Una vez que Desbordes había roto con la derecha, era solo cuestión de tiempo. El 15 de noviembre, después de un día histórico de negociación en el Congreso, los partidos políticos llegaron a un acuerdo y se programó un plebiscito para finales de abril.
La pandemia no acabó con la revolución desatada por el estallido, pero sí cambió abruptamente el tema. Los meses de marzo y abril, que se habrían consumido por el tenso período previo a una votación histórica, se dedicaron en cambio a hacer frente a una emergencia de salud pública sin precedentes.

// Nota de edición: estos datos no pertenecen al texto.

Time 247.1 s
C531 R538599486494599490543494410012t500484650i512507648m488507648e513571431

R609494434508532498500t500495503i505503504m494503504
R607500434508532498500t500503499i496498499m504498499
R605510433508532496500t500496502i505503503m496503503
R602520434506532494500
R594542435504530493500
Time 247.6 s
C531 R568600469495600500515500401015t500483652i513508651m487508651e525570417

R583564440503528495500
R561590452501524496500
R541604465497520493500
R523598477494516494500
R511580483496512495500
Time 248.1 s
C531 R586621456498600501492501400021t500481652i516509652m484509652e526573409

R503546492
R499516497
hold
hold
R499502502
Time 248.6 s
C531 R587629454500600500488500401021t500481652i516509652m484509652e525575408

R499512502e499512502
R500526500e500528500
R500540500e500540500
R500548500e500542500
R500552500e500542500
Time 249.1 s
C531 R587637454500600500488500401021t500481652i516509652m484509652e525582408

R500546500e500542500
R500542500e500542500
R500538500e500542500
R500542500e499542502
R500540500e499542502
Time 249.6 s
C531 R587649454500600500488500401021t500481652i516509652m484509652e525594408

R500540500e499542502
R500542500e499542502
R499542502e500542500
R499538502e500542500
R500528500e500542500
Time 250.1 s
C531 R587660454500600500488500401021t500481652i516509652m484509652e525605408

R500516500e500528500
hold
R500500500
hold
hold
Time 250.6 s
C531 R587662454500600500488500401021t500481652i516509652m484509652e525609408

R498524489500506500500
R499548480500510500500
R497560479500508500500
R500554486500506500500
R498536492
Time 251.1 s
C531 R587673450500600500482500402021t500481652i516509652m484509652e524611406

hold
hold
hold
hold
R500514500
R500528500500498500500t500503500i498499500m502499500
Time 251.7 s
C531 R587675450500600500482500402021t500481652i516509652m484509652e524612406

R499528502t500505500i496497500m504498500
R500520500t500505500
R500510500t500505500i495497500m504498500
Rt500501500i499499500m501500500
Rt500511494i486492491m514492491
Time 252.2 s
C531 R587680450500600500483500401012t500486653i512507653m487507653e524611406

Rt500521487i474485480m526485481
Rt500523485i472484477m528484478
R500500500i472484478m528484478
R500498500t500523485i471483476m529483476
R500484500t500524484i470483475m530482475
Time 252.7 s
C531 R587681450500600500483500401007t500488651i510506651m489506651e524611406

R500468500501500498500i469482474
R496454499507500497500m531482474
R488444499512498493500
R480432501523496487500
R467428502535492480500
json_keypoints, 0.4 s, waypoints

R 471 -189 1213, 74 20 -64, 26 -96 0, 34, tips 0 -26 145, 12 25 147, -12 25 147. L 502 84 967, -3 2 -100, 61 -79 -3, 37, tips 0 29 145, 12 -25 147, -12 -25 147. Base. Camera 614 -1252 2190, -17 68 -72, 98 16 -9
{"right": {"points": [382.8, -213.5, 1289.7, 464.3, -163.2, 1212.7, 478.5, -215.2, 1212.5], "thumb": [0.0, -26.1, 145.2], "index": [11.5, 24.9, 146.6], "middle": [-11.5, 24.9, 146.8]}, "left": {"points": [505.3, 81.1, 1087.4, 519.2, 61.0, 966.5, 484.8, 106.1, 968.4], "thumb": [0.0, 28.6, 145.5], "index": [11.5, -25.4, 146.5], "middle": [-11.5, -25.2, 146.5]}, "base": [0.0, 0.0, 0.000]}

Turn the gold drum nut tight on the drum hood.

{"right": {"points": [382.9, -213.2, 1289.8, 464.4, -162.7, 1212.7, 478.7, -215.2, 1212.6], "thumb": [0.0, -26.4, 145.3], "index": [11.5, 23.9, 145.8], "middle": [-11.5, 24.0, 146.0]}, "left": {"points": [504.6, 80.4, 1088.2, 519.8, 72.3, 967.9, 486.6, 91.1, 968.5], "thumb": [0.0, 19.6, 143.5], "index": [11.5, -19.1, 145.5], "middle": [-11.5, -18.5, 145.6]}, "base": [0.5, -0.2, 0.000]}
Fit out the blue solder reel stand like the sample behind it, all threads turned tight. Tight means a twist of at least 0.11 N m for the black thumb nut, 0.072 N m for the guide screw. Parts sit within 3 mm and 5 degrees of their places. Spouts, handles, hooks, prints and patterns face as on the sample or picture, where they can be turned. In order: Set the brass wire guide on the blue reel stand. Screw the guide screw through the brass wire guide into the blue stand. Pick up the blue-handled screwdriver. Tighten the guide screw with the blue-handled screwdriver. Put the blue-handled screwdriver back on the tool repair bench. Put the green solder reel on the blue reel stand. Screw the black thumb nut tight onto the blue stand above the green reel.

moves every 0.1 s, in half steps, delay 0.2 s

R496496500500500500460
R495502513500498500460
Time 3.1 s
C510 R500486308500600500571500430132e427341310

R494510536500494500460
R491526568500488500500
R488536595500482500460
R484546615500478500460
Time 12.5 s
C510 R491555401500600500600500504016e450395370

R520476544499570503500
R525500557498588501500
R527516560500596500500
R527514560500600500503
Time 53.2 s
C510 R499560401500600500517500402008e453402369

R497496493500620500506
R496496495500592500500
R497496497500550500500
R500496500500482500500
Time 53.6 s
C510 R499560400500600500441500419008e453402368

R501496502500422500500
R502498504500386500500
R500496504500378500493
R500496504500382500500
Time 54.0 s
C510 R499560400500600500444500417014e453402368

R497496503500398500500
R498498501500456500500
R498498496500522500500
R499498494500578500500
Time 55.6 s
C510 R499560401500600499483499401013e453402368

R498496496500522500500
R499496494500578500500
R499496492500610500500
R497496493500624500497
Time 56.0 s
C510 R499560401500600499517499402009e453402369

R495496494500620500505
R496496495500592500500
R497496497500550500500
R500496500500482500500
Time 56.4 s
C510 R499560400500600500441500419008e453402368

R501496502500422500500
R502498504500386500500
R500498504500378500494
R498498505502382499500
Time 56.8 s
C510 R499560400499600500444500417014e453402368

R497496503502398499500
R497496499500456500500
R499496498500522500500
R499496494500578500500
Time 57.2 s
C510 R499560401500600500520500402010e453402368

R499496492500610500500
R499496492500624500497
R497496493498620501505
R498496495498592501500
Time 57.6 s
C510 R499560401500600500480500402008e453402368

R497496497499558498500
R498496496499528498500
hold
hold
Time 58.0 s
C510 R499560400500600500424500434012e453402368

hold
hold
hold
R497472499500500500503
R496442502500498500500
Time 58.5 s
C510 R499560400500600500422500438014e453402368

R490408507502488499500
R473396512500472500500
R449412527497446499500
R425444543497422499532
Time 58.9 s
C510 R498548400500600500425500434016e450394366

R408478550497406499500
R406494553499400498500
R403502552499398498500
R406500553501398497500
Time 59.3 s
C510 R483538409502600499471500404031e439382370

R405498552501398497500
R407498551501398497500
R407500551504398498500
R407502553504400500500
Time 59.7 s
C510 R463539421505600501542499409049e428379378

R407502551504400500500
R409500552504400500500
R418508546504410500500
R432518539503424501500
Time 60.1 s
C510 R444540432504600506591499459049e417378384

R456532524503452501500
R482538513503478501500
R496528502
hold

Para mediados de marzo, el gobierno de Piñera había logrado asegurar cerca de novecientos respiradores, y eventualmente expandió el número de camas de cuidados intensivos disponibles de cerca de setecientas a casi tres mil. El presidente y otros líderes políticos usaban cubrebocas en las conferencias de prensa, mientras predicaban el distanciamiento social y el lavado de manos. Chile se convirtió rápidamente en la primera nación sudamericana en número de pruebas por cada mil habitantes (y en agosto seguía como líder de la región, con una tasa comparable a la de Alemania). A pesar de que el número de infecciones, hospitalizaciones y muertes creció constantemente hasta marzo y mediados de abril, el sistema de salud pública no colapsó, ni se agotaron las camas de hospital y los respiradores, como muchos habían temido que ocurriera y como ocurriría en algunos países vecinos.